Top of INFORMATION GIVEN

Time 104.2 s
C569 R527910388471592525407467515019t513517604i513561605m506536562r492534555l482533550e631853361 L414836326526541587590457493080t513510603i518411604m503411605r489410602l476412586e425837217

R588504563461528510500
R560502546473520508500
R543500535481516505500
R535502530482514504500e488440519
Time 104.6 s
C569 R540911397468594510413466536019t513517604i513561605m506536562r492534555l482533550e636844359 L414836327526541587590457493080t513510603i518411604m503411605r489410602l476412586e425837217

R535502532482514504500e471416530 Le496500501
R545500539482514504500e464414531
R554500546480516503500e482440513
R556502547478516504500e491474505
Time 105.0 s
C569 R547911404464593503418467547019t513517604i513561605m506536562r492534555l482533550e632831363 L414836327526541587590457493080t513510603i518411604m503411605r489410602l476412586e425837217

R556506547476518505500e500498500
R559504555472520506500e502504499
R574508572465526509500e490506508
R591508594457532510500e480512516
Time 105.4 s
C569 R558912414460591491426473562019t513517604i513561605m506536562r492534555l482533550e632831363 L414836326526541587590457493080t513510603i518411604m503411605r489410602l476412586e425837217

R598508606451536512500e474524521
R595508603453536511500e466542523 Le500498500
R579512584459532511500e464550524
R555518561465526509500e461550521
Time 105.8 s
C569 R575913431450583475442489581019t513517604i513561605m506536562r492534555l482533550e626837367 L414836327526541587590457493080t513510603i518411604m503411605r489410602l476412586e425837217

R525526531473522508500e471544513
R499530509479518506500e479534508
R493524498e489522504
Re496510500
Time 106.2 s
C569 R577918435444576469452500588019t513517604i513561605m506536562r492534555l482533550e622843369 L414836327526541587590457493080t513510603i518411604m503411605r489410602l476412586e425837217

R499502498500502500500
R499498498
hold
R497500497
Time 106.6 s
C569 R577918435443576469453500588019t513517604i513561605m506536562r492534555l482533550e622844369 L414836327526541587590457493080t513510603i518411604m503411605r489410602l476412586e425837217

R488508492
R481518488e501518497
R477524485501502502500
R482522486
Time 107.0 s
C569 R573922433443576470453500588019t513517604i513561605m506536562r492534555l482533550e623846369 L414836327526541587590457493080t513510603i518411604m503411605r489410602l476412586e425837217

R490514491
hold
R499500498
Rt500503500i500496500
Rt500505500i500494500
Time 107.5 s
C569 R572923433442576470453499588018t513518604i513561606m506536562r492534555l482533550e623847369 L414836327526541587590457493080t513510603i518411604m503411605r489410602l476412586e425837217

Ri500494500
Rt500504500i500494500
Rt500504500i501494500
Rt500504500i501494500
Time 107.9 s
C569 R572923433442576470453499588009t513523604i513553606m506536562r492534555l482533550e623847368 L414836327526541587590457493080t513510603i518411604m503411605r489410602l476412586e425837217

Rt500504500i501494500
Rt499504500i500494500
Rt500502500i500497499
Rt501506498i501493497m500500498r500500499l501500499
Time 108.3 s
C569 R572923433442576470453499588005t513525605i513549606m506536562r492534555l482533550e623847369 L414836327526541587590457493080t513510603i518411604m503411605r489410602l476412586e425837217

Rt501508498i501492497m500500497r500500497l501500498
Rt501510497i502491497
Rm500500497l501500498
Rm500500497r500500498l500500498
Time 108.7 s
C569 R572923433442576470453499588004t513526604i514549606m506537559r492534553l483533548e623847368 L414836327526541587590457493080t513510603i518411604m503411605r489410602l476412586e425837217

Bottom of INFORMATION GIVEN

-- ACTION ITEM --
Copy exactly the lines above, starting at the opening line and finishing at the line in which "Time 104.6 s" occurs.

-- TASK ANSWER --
Time 104.2 s
C569 R527910388471592525407467515019t513517604i513561605m506536562r492534555l482533550e631853361 L414836326526541587590457493080t513510603i518411604m503411605r489410602l476412586e425837217

R588504563461528510500
R560502546473520508500
R543500535481516505500
R535502530482514504500e488440519
Time 104.6 s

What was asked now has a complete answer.